Meetups

Inside Media Tech: Data Architecture, AI, and Cost Strategies in Scaling Video

Inside Media Tech: Data Architecture, AI, and Cost Strategies in Scaling Video

Summary

"In today’s video industry, there’s no shortage of data. But what emerged during the October edition of Mate Talk is that the real challenge isn’t collecting it, it’s deciding what matters, and when.
Moderated by JP Saibene from Qualabs, this session featured engineers and leaders from YouTube, SVTA, Warner Bros Discovery, Dolby and Paramount, unpacking the real problems of data architecture, AI implementation, ad standardization, and playback analytics at scale."

The Hidden Cost of “Real-Time Everything”
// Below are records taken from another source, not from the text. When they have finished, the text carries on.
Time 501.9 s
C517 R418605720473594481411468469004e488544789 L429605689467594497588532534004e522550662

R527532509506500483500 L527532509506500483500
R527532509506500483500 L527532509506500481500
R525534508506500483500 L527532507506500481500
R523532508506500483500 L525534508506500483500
One of the strongest threads of the session focused on the assumption that everything needs to be real-time. Connie emphasized how media teams constantly face trade-offs between data speed, depth, and storage duration, especially under the weight of contractual obligations for content takedown or fraud detection.

Sean challenged the default mindset: “Do you really need it real-time? Or are you assuming you do?”

Sean argued that only a subset of use cases truly require live data, such as stream debugging or live ad monitoring, and that pushing everything into real-time adds massive cost and operational complexity.

Bhavesh built on this with a hard operational question: Where should we spend our money — compute for immediate action, or depth of data for later analysis?

The conversation turned into a pragmatic framework:

  • If the use case is compliance, fraud, or live user impact → real-time may be justified.
  • For BI, reporting, or long-term trends → batch or standard logs are more efficient.

The Video Player as the Data Control Center

One of the most valuable insights came from Casey, who dove deep into the role of the video player in data ecosystems:

  • The player isn’t just a UX layer, it’s the primary point of truth for playback telemetry.
  • Every code change in the player affects downstream analytics. Even small timing adjustments in events like seek or play can throw off QoE signals and trigger false alarms in monitoring systems.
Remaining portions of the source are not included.